第五名等人再次笑痛了肚子,这鸦片速测剂就是在分析了送检鸦片的成分之后配出来的,百分百为本星球鸦片专用速测剂,配方只有高分子他们那些化学家们知道,本地化学家想要破解配方可没这么容易。
不过他们勇于尝试的科学态度是值得肯定并且要鼓励的。
当天上班,厂里很多人都拿着报纸谈论昨天警察的行动,霍冬在这些评论声中走进办公室,唐僧和玛丽已到,正在做工作前地准备。
三人互致问好后也聊起这件事,唐僧摩挲着下巴做若有所思状,一字一顿说出他的看法,很简单,警察能这么准确迅速的展开行动人赃并获,一定是有人给警察提供了情报。
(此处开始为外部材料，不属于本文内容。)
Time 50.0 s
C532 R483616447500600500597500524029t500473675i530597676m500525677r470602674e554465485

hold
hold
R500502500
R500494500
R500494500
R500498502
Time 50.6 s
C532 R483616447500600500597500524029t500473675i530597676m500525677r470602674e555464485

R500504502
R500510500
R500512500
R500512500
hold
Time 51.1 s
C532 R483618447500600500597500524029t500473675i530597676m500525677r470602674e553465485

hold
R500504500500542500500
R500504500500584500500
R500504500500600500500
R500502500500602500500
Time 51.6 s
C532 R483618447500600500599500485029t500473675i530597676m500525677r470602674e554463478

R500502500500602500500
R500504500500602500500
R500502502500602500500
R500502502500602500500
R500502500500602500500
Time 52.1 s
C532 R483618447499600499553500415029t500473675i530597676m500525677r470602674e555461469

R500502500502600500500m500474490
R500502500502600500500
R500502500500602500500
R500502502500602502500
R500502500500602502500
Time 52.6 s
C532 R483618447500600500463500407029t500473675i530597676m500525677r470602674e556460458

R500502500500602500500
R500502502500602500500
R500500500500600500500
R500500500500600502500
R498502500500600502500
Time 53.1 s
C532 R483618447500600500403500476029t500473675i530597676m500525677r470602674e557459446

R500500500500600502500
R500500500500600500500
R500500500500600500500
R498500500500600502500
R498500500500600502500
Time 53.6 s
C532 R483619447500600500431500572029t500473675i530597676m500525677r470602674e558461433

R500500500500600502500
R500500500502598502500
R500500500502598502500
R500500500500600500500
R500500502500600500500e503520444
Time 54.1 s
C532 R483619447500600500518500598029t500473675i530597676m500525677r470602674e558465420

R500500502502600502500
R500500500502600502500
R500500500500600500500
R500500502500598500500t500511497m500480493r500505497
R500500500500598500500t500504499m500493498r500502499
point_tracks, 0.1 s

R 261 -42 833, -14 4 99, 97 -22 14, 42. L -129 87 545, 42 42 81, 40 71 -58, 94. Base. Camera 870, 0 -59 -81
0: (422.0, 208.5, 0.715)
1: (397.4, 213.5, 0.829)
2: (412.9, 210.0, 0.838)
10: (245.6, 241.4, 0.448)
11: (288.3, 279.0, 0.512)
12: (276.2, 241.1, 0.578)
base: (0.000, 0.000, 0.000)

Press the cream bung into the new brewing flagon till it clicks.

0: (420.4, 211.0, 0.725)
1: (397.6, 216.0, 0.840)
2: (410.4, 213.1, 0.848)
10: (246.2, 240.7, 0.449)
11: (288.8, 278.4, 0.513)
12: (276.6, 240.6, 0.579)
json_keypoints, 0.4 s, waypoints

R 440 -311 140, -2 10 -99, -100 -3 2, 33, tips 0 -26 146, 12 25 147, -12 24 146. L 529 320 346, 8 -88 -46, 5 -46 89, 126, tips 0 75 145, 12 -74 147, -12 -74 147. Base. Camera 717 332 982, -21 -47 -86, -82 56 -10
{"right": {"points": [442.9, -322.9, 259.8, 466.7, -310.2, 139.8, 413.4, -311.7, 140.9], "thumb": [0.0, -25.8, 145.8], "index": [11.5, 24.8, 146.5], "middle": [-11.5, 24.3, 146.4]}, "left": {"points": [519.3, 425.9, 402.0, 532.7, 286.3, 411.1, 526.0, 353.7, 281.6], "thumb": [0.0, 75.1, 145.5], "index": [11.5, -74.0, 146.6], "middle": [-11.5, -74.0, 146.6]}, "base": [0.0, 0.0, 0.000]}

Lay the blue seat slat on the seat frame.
玛丽掩着嘴惊讶的轻呼一声,霍冬则睁大眼睛追问唐僧为什么会得出这样的结论,唐僧笑笑,举起一指放在唇上:“嘘,该开会了,中午休息再说。”
说完,唐僧拿起自己地笔记本当先走出办公室。
霍冬扭脸对玛丽做了个鬼脸,也拿上自己的笔记本走了。
玛丽关上房门,回到办公桌前整理今天要处理地公文,一边拣一边想着自己的任务这么久没有进展,不知道先生还有没有耐心再等下去。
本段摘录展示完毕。